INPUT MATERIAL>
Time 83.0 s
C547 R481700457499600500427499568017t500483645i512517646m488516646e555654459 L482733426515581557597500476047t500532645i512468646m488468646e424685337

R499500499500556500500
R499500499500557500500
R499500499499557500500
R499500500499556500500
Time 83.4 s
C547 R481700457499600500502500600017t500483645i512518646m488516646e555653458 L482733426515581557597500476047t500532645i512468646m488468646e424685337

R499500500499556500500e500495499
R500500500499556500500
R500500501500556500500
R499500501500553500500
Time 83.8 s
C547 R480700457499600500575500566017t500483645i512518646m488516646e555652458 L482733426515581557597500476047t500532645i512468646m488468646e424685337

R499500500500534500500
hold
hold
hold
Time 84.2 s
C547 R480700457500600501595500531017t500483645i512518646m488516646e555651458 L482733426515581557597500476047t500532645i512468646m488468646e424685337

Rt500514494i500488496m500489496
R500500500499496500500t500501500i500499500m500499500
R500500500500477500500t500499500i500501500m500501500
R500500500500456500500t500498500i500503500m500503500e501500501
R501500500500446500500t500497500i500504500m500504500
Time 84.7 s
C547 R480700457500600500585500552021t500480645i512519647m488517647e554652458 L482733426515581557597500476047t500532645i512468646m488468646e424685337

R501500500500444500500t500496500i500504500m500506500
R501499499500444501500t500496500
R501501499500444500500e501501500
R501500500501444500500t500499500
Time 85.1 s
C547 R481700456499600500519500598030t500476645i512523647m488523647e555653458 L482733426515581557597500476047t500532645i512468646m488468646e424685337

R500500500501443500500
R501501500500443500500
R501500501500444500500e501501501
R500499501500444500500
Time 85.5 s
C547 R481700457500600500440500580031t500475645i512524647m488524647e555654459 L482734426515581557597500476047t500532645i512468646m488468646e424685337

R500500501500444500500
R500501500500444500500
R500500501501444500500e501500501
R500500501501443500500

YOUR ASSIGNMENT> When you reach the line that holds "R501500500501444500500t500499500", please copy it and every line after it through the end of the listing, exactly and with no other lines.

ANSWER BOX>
R501500500501444500500t500499500
Time 85.1 s
C547 R481700456499600500519500598030t500476645i512523647m488523647e555653458 L482733426515581557597500476047t500532645i512468646m488468646e424685337

R500500500501443500500
R501501500500443500500
R501500501500444500500e501501501
R500499501500444500500
Time 85.5 s
C547 R481700457500600500440500580031t500475645i512524647m488524647e555654459 L482734426515581557597500476047t500532645i512468646m488468646e424685337

R500500501500444500500
R500501500500444500500
R500500501501444500500e501500501
R500500501501443500500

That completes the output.